The transcription of satDNA has been described in vertebrates, invertebrates and plants. In insects, differential satDNA expression has been observed in relation to cell type, developmental stage, sex and caste of the individuals as well as in relation to other transcription differences, which would support the idea of their involvement in gene-regulation processes. In addition, the satDNA or its transcripts appear to be involved in heterochromatin formation and in chromatin-elimination processes. The transcription of satDNA has been studied in very few species. We conjecture that the transcription of satDNA in insects occurs in a high number of species, especially in those in which satDNA showed evolutionary conserved structures, although it has not yet been detected. In wild-type cells from fission yeast, certain satDNA transcripts detected through nuclear run-on assays were not found, presumably because of processing events (reviewed by Pidoux and Allshire, 2005). It is possible that in insects something similar occurs, which would make it difficult to detect the transcript.

The importance of TEs in relation to insect satDNA is shown by the presence of TEs or related sequences as a constituent of satDNA in several species of insects. In addition, they may be involved in the formation of centromeres and telomeres and in the homogenization and expansion of satDNA. The existence of probably active TEs inserted into insect repetitive DNA has also been reported.

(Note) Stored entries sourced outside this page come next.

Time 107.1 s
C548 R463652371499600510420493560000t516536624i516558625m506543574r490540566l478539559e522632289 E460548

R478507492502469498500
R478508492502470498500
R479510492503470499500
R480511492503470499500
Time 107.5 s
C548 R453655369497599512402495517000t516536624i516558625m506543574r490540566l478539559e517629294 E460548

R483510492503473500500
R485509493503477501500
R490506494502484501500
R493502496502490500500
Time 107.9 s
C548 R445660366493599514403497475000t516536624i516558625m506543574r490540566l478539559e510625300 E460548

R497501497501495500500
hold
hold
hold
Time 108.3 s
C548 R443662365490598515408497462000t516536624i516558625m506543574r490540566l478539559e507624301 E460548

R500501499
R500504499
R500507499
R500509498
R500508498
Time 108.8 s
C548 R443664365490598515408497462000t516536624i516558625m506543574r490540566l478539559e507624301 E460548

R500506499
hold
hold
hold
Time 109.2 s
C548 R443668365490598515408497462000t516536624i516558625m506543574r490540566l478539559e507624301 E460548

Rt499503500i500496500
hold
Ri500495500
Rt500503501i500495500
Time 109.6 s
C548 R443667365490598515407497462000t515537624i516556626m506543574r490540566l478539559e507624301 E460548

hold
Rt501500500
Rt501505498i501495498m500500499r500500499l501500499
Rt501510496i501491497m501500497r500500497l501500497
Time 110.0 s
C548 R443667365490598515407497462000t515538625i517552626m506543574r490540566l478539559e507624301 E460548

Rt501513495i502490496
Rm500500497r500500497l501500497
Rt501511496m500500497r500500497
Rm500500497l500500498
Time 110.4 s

The literature on insect satDNAs shows that the knowledge of this type of DNA in insects is still fragmented and insufficient. That is, satDNAs have been studied in only a few of nearly a million insect species. With few exceptions, the satDNA has been studied in only a few species within of each taxonomic group. Since the life cycle and reproductive strategies are extremely varied in insects, the comparison between satDNAs from different groups could be particularly helpful in understanding the function and evolution of these repeated sequences.